Inhaled Anesthetics More Likely Than Intravenous Ones to Cause Clumping Of Alzheimer’s-Related Plaques

Inhaled anesthetics commonly used in surgery are more likely to cause the aggregation of Alzheimer’s disease-related plaques in the brain than intravenous anesthetics, Pitt School of Medicine researchers wrote in an article published in the Jan. 23 issue of Biochemistry.

This is the first report using state-of-the-art nuclear magnetic resonance (NMR) spectroscopic technique to explain the detailed molecular mechanism behind the aggregation of amyloid β (Aβ) peptides, due to various anesthetics.

Aβ plaques are found in the brains of people with Alzheimer’s disease. Many believe that the uncontrolled clumping of Aβ is the cause of Alzheimer’s disease and that the similar aggregation of peptides and proteins play a role in the development of other neurodegenerative diseases such as Parkinson’s.
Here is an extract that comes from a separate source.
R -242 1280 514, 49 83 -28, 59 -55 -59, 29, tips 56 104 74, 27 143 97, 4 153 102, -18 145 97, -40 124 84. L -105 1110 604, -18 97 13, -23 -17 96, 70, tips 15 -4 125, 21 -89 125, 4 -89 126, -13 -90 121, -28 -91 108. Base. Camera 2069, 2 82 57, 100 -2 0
“Many people know of or have heard of an elderly person who went into surgery where they received anesthesia and when they woke up they had noticeable memory loss or cognitive dysfunction,” said Pravat K. Mandal, assistant professor of psychiatry in Pitt’s medical school and lead author of the study.

Previous studies by Pitt researchers found that the inhaled anesthetics halothane and isoflurane and the intravenous anesthetic propofol encouraged the growth and clumping of Aβ in a test tube experiment.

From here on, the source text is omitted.